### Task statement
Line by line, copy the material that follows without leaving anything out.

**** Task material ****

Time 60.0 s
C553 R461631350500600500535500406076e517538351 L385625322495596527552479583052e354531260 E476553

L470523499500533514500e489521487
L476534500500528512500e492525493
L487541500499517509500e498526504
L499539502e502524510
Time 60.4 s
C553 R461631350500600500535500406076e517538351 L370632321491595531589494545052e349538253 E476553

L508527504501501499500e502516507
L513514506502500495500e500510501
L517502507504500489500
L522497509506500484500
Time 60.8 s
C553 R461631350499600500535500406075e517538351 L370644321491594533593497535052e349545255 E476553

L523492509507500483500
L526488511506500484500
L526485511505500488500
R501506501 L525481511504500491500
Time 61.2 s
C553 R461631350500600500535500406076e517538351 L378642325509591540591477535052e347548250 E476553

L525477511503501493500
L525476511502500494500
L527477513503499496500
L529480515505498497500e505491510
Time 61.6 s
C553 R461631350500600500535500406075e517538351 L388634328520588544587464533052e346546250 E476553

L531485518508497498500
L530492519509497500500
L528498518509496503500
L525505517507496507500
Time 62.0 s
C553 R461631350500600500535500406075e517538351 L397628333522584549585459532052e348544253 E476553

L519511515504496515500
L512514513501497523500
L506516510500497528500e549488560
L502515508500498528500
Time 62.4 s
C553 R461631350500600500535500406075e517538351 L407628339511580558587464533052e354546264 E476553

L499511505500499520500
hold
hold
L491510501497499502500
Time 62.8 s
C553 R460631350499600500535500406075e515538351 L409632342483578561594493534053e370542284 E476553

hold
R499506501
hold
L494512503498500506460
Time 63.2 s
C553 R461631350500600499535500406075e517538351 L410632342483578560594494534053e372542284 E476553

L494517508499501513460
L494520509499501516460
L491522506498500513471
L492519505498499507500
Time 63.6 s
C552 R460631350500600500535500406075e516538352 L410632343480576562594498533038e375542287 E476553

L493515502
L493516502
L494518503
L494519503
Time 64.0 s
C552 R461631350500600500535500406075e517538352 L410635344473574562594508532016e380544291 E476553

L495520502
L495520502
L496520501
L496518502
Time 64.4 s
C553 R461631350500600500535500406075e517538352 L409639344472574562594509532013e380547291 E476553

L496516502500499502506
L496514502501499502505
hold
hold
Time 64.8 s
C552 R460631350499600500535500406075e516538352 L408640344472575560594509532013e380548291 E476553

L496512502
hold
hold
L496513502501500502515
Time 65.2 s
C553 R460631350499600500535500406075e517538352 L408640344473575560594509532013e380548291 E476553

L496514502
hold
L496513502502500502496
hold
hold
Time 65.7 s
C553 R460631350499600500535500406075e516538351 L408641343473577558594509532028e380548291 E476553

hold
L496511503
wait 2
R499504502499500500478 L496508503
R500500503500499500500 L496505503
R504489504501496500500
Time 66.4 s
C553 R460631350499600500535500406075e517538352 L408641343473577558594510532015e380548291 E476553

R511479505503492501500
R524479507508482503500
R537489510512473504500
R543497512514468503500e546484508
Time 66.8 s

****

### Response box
Time 60.0 s
C553 R461631350500600500535500406076e517538351 L385625322495596527552479583052e354531260 E476553

L470523499500533514500e489521487
L476534500500528512500e492525493
L487541500499517509500e498526504
L499539502e502524510
Time 60.4 s
C553 R461631350500600500535500406076e517538351 L370632321491595531589494545052e349538253 E476553

L508527504501501499500e502516507
L513514506502500495500e500510501
L517502507504500489500
L522497509506500484500
Time 60.8 s
C553 R461631350499600500535500406075e517538351 L370644321491594533593497535052e349545255 E476553

L523492509507500483500
L526488511506500484500
L526485511505500488500
R501506501 L525481511504500491500
Time 61.2 s
C553 R461631350500600500535500406076e517538351 L378642325509591540591477535052e347548250 E476553

L525477511503501493500
L525476511502500494500
L527477513503499496500
L529480515505498497500e505491510
Time 61.6 s
C553 R461631350500600500535500406075e517538351 L388634328520588544587464533052e346546250 E476553

L531485518508497498500
L530492519509497500500
L528498518509496503500
L525505517507496507500
Time 62.0 s
C553 R461631350500600500535500406075e517538351 L397628333522584549585459532052e348544253 E476553

L519511515504496515500
L512514513501497523500
L506516510500497528500e549488560
L502515508500498528500
Time 62.4 s
C553 R461631350500600500535500406075e517538351 L407628339511580558587464533052e354546264 E476553

L499511505500499520500
hold
hold
L491510501497499502500
Time 62.8 s
C553 R460631350499600500535500406075e515538351 L409632342483578561594493534053e370542284 E476553

hold
R499506501
hold
L494512503498500506460
Time 63.2 s
C553 R461631350500600499535500406075e517538351 L410632342483578560594494534053e372542284 E476553

L494517508499501513460
L494520509499501516460
L491522506498500513471
L492519505498499507500
Time 63.6 s
C552 R460631350500600500535500406075e516538352 L410632343480576562594498533038e375542287 E476553

L493515502
L493516502
L494518503
L494519503
Time 64.0 s
C552 R461631350500600500535500406075e517538352 L410635344473574562594508532016e380544291 E476553

L495520502
L495520502
L496520501
L496518502
Time 64.4 s
C553 R461631350500600500535500406075e517538352 L409639344472574562594509532013e380547291 E476553

L496516502500499502506
L496514502501499502505
hold
hold
Time 64.8 s
C552 R460631350499600500535500406075e516538352 L408640344472575560594509532013e380548291 E476553

L496512502
hold
hold
L496513502501500502515
Time 65.2 s
C553 R460631350499600500535500406075e517538352 L408640344473575560594509532013e380548291 E476553

L496514502
hold
L496513502502500502496
hold
hold
Time 65.7 s
C553 R460631350499600500535500406075e516538351 L408641343473577558594509532028e380548291 E476553

hold
L496511503
wait 2
R499504502499500500478 L496508503
R500500503500499500500 L496505503
R504489504501496500500
Time 66.4 s
C553 R460631350499600500535500406075e517538352 L408641343473577558594510532015e380548291 E476553

R511479505503492501500
R524479507508482503500
R537489510512473504500
R543497512514468503500e546484508
Time 66.8 s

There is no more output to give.